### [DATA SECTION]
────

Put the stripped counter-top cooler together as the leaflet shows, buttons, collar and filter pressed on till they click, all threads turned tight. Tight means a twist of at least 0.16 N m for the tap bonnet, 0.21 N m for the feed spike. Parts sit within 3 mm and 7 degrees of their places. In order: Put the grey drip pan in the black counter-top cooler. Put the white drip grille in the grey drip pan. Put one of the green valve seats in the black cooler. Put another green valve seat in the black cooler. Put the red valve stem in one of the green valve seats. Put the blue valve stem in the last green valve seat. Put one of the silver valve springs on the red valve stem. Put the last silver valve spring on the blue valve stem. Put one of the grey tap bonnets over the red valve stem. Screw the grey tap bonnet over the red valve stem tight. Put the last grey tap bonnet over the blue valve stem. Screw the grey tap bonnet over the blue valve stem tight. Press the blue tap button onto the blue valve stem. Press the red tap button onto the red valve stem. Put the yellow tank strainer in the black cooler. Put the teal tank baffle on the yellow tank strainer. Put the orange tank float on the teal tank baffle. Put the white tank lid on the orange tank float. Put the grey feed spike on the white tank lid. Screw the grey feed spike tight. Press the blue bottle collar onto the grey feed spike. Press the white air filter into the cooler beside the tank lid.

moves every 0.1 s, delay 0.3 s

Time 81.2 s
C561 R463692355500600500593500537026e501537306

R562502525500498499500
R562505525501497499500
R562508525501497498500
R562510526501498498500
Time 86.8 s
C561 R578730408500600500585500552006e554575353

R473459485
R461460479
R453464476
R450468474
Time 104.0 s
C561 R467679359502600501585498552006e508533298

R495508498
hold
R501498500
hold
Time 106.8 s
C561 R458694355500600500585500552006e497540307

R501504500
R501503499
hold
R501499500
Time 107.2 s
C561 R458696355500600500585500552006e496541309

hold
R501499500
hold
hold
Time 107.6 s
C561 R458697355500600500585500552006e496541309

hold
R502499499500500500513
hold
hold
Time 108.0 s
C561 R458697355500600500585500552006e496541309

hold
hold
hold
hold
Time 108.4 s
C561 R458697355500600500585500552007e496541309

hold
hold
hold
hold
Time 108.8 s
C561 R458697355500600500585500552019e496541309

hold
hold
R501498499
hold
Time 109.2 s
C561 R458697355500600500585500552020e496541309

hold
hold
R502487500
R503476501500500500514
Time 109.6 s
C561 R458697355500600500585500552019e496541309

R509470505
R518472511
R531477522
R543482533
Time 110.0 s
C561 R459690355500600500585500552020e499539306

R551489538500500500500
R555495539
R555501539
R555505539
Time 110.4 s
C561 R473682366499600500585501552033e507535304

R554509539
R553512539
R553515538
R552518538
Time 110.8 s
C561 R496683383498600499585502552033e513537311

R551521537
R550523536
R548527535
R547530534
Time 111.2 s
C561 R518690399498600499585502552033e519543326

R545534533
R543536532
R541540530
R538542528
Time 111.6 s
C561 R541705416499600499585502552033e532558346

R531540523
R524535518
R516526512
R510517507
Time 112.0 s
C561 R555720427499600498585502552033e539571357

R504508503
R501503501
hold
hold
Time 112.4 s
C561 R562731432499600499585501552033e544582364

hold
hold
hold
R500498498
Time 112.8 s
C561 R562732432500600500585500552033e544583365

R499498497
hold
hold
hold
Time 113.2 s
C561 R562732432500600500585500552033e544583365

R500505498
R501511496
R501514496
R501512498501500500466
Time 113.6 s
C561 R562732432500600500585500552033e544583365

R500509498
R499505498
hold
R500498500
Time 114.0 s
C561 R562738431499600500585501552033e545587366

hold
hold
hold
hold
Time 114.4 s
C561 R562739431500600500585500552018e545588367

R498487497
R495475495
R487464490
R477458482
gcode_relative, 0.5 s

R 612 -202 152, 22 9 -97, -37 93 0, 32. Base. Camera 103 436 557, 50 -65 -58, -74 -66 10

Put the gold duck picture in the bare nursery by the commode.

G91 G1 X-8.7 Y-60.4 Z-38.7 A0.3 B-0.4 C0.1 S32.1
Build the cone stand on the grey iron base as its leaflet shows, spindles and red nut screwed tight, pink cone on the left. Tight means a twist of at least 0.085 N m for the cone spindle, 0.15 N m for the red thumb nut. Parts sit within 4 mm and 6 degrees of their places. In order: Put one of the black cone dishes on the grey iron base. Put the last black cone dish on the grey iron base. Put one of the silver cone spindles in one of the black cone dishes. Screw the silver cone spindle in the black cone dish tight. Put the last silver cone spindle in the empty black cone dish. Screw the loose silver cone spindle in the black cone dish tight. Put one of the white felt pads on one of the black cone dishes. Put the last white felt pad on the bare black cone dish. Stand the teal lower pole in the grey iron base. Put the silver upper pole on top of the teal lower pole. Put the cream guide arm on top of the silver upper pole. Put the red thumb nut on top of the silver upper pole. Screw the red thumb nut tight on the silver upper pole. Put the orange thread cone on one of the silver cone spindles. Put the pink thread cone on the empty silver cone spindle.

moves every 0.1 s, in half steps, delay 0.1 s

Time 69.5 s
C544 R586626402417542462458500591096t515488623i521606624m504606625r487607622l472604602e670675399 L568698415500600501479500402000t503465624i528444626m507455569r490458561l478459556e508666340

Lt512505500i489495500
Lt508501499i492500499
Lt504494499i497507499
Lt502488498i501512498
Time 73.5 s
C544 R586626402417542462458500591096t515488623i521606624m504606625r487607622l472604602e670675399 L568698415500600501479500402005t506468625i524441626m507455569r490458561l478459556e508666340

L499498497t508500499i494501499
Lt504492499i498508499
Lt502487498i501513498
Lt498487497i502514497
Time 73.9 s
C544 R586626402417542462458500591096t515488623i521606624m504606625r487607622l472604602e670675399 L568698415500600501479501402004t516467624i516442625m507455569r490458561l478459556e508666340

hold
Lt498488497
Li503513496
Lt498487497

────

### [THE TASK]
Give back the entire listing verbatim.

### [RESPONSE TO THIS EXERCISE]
Put the stripped counter-top cooler together as the leaflet shows, buttons, collar and filter pressed on till they click, all threads turned tight. Tight means a twist of at least 0.16 N m for the tap bonnet, 0.21 N m for the feed spike. Parts sit within 3 mm and 7 degrees of their places. In order: Put the grey drip pan in the black counter-top cooler. Put the white drip grille in the grey drip pan. Put one of the green valve seats in the black cooler. Put another green valve seat in the black cooler. Put the red valve stem in one of the green valve seats. Put the blue valve stem in the last green valve seat. Put one of the silver valve springs on the red valve stem. Put the last silver valve spring on the blue valve stem. Put one of the grey tap bonnets over the red valve stem. Screw the grey tap bonnet over the red valve stem tight. Put the last grey tap bonnet over the blue valve stem. Screw the grey tap bonnet over the blue valve stem tight. Press the blue tap button onto the blue valve stem. Press the red tap button onto the red valve stem. Put the yellow tank strainer in the black cooler. Put the teal tank baffle on the yellow tank strainer. Put the orange tank float on the teal tank baffle. Put the white tank lid on the orange tank float. Put the grey feed spike on the white tank lid. Screw the grey feed spike tight. Press the blue bottle collar onto the grey feed spike. Press the white air filter into the cooler beside the tank lid.

moves every 0.1 s, delay 0.3 s

Time 81.2 s
C561 R463692355500600500593500537026e501537306

R562502525500498499500
R562505525501497499500
R562508525501497498500
R562510526501498498500
Time 86.8 s
C561 R578730408500600500585500552006e554575353

R473459485
R461460479
R453464476
R450468474
Time 104.0 s
C561 R467679359502600501585498552006e508533298

R495508498
hold
R501498500
hold
Time 106.8 s
C561 R458694355500600500585500552006e497540307

R501504500
R501503499
hold
R501499500
Time 107.2 s
C561 R458696355500600500585500552006e496541309

hold
R501499500
hold
hold
Time 107.6 s
C561 R458697355500600500585500552006e496541309

hold
R502499499500500500513
hold
hold
Time 108.0 s
C561 R458697355500600500585500552006e496541309

hold
hold
hold
hold
Time 108.4 s
C561 R458697355500600500585500552007e496541309

hold
hold
hold
hold
Time 108.8 s
C561 R458697355500600500585500552019e496541309

hold
hold
R501498499
hold
Time 109.2 s
C561 R458697355500600500585500552020e496541309

hold
hold
R502487500
R503476501500500500514
Time 109.6 s
C561 R458697355500600500585500552019e496541309

R509470505
R518472511
R531477522
R543482533
Time 110.0 s
C561 R459690355500600500585500552020e499539306

R551489538500500500500
R555495539
R555501539
R555505539
Time 110.4 s
C561 R473682366499600500585501552033e507535304

R554509539
R553512539
R553515538
R552518538
Time 110.8 s
C561 R496683383498600499585502552033e513537311

R551521537
R550523536
R548527535
R547530534
Time 111.2 s
C561 R518690399498600499585502552033e519543326

R545534533
R543536532
R541540530
R538542528
Time 111.6 s
C561 R541705416499600499585502552033e532558346

R531540523
R524535518
R516526512
R510517507
Time 112.0 s
C561 R555720427499600498585502552033e539571357

R504508503
R501503501
hold
hold
Time 112.4 s
C561 R562731432499600499585501552033e544582364

hold
hold
hold
R500498498
Time 112.8 s
C561 R562732432500600500585500552033e544583365

R499498497
hold
hold
hold
Time 113.2 s
C561 R562732432500600500585500552033e544583365

R500505498
R501511496
R501514496
R501512498501500500466
Time 113.6 s
C561 R562732432500600500585500552033e544583365

R500509498
R499505498
hold
R500498500
Time 114.0 s
C561 R562738431499600500585501552033e545587366

hold
hold
hold
hold
Time 114.4 s
C561 R562739431500600500585500552018e545588367

R498487497
R495475495
R487464490
R477458482
gcode_relative, 0.5 s

R 612 -202 152, 22 9 -97, -37 93 0, 32. Base. Camera 103 436 557, 50 -65 -58, -74 -66 10

Put the gold duck picture in the bare nursery by the commode.

G91 G1 X-8.7 Y-60.4 Z-38.7 A0.3 B-0.4 C0.1 S32.1
Build the cone stand on the grey iron base as its leaflet shows, spindles and red nut screwed tight, pink cone on the left. Tight means a twist of at least 0.085 N m for the cone spindle, 0.15 N m for the red thumb nut. Parts sit within 4 mm and 6 degrees of their places. In order: Put one of the black cone dishes on the grey iron base. Put the last black cone dish on the grey iron base. Put one of the silver cone spindles in one of the black cone dishes. Screw the silver cone spindle in the black cone dish tight. Put the last silver cone spindle in the empty black cone dish. Screw the loose silver cone spindle in the black cone dish tight. Put one of the white felt pads on one of the black cone dishes. Put the last white felt pad on the bare black cone dish. Stand the teal lower pole in the grey iron base. Put the silver upper pole on top of the teal lower pole. Put the cream guide arm on top of the silver upper pole. Put the red thumb nut on top of the silver upper pole. Screw the red thumb nut tight on the silver upper pole. Put the orange thread cone on one of the silver cone spindles. Put the pink thread cone on the empty silver cone spindle.

moves every 0.1 s, in half steps, delay 0.1 s

Time 69.5 s
C544 R586626402417542462458500591096t515488623i521606624m504606625r487607622l472604602e670675399 L568698415500600501479500402000t503465624i528444626m507455569r490458561l478459556e508666340

Lt512505500i489495500
Lt508501499i492500499
Lt504494499i497507499
Lt502488498i501512498
Time 73.5 s
C544 R586626402417542462458500591096t515488623i521606624m504606625r487607622l472604602e670675399 L568698415500600501479500402005t506468625i524441626m507455569r490458561l478459556e508666340

L499498497t508500499i494501499
Lt504492499i498508499
Lt502487498i501513498
Lt498487497i502514497
Time 73.9 s
C544 R586626402417542462458500591096t515488623i521606624m504606625r487607622l472604602e670675399 L568698415500600501479501402004t516467624i516442625m507455569r490458561l478459556e508666340

hold
Lt498488497
Li503513496
Lt498487497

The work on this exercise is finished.